First workshop on Resources for African Indigenous Languages (RAIL)
LREC 2020, Marseille, France
The South African Centre for Digital Language Resources (SADiLaR) is organizing a workshop held at the LREC 2020 conference in Marseille, France in the field of African Indigenous Language Resources. This workshop aims to bring together researchers who are interested in showcasing their research and thereby boosting the field of African indigenous languages. This provides an overview of the current state-of-the-art and emphasizes availability of African indigenous language resources, including both data and tools. Additionally, it allows for information sharing among researchers interested in African indigenous languages as well as starting discussions on improving the quality and availability of the resources. Many African indigenous languages currently have no or very limited resources available and, additionally, they are often structurally quite different from more well-resourced languages, requiring the development and use of specialized techniques. By bringing together researchers from different fields (e.g., (computational) linguistics, sociolinguistics, language technology) to discuss the development of language resources for African indigenous languages, we hope to boost research in this field.

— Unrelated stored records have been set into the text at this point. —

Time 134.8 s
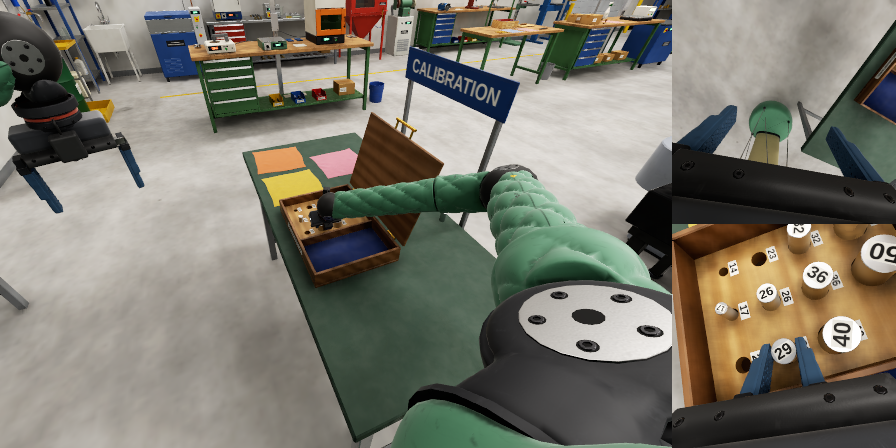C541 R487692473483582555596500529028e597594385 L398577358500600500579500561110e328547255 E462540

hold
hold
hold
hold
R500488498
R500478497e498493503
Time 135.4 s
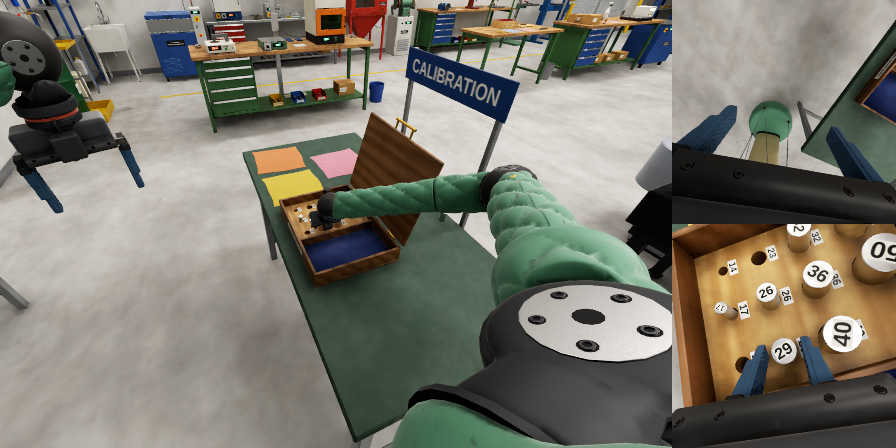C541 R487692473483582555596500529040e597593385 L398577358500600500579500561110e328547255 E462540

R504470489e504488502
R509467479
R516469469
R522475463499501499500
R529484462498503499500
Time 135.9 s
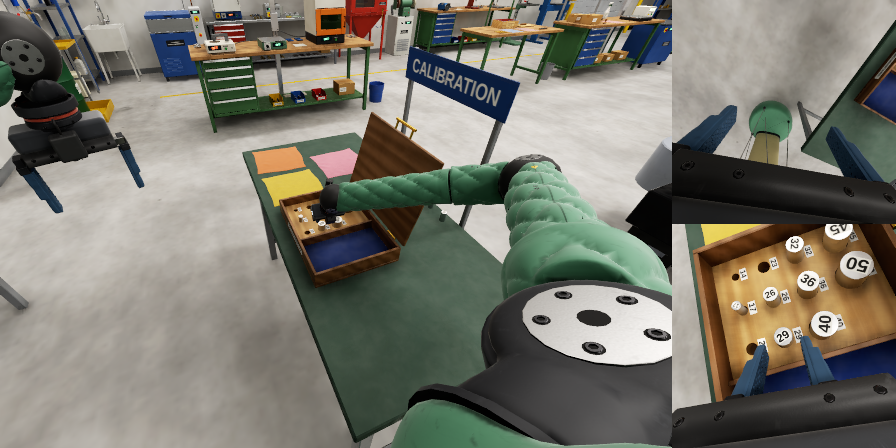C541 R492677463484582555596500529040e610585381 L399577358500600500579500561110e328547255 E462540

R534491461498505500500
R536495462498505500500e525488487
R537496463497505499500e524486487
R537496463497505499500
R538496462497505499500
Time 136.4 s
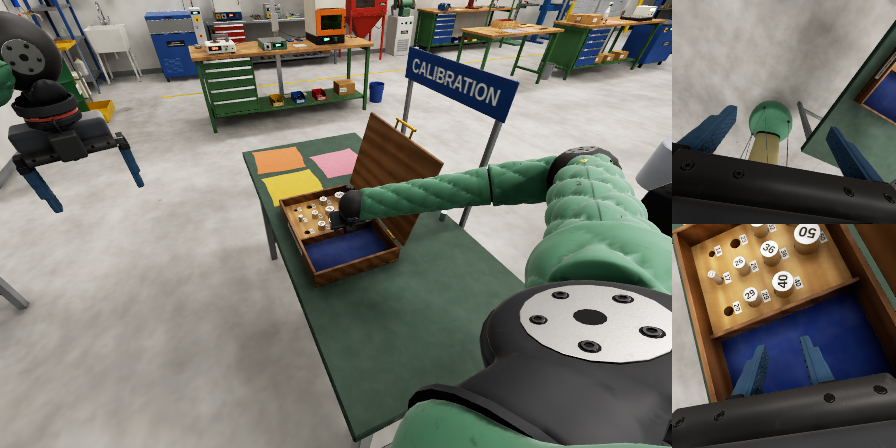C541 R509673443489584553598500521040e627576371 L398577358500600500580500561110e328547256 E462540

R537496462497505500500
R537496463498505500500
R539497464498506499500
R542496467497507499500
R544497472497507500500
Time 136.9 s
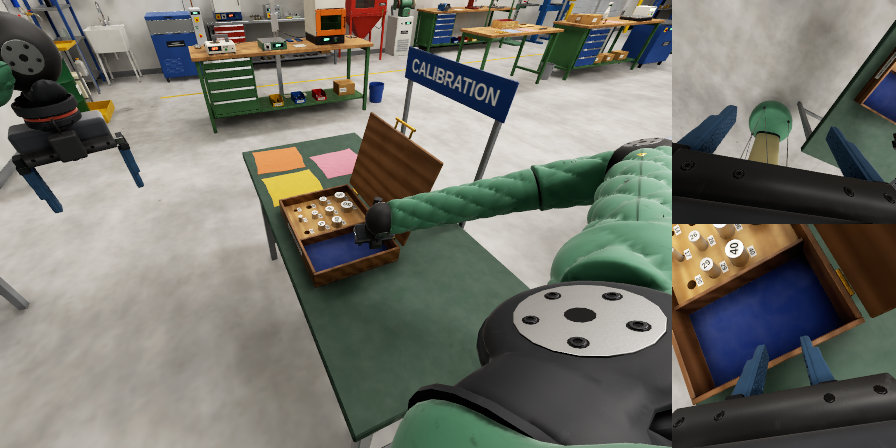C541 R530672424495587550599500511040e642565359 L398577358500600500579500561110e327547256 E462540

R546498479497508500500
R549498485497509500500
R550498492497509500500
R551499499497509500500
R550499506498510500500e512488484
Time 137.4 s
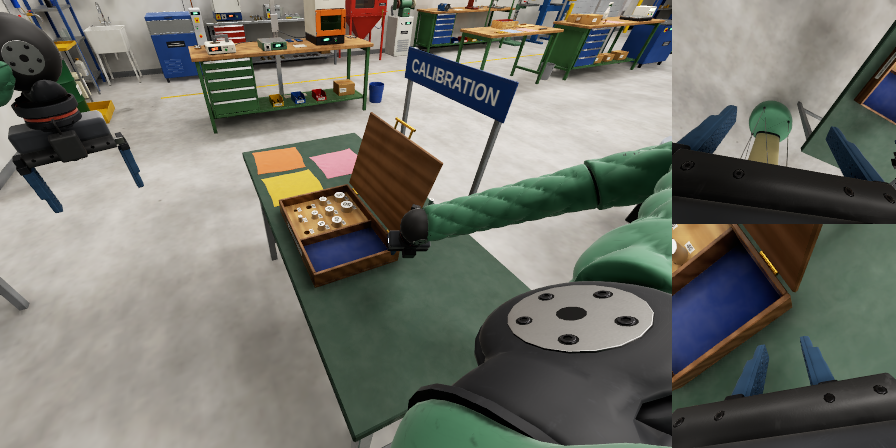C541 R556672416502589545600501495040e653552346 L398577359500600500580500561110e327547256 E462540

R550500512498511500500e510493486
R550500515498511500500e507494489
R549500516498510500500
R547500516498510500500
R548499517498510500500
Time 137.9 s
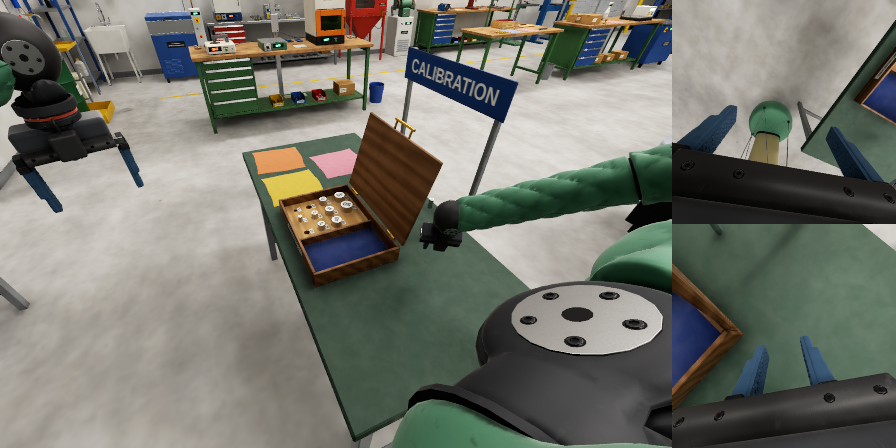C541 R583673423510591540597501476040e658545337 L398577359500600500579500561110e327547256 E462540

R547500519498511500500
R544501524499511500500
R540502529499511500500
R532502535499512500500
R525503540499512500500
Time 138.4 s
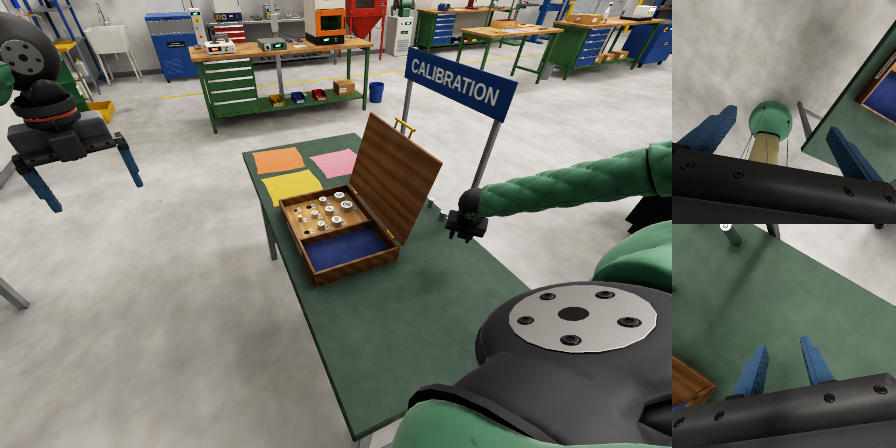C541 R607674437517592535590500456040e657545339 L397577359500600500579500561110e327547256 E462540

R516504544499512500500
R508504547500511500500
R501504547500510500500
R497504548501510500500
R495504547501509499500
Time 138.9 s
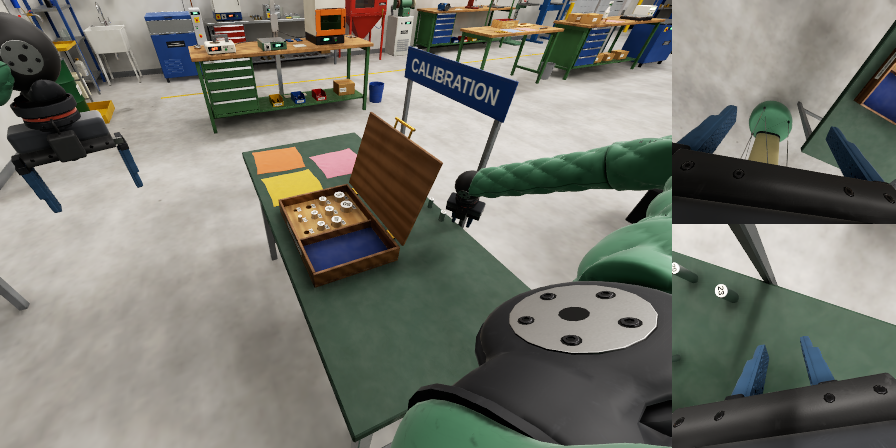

The Resources for African Indigenous Languages (RAIL) workshop is an interdisciplinary platform for researchers working on resources (data collections, tools, etc.) specifically targeted towards African indigenous languages. It aims to create the conditions for the emergence of a scientific community of practice that focuses on data, as well as tools, specifically designed for or applied to indigenous languages found in Africa. With the UNESCO-supported International Year of Indigenous Languages, there is currently much interest in indigenous languages. The Permanent Forum on Indigenous Issues mentioned that "40 percent of the estimated 6,700 languages spoken around the world were in danger of disappearing" and the "languages represent complex systems of knowledge and communication and should be recognized as a strategic national resource for development, peace building and reconciliation." As such, the workshop falls within one of the hot topic areas of this year's conference: "Less Resourced and Endangered Languages".
Suggested topics include the following:
Computational linguistics for African indigenous languages
Descriptions of corpora or other data sets of African indigenous languages
Building resources for (under resourced) African indigenous languages
Developing and using African indigenous languages in the digital age
Effectiveness of digital technologies for the development of African indigenous languages
Revealing unknown or unpublished existing resources for African indigenous languages
Developing desired resources for African indigenous languages
Improving quality, availability and accessibility of African indigenous language resources
Identify, Describe and Share your LRs!
Describing your LRs in the LRE Map is now a normal practice in the submission procedure of LREC (introduced in 2010 and adopted by other conferences). To continue the efforts initiated at LREC 2014 about “Sharing LRs” (data, tools, web-services, etc.), authors will have the possibility, when submitting a paper, to upload LRs in a special LREC repository. This effort of sharing LRs, linked to the LRE Map for their description, may become a new “regular” feature for conferences in our field, thus contributing to creating a common repository where everyone can deposit and share data.
As scientific work requires accurate citations of referenced work so as to allow the community to understand the whole context and also replicate the experiments conducted by other researchers, LREC 2020 endorses the need to uniquely Identify LRs through the use of the International Standard Language Resource Number (ISLRN, www.islrn.org), a Persistent Unique Identifier to be assigned to each Language Resource. The assignment of ISLRNs to LRs cited in LREC papers will be offered at submission time.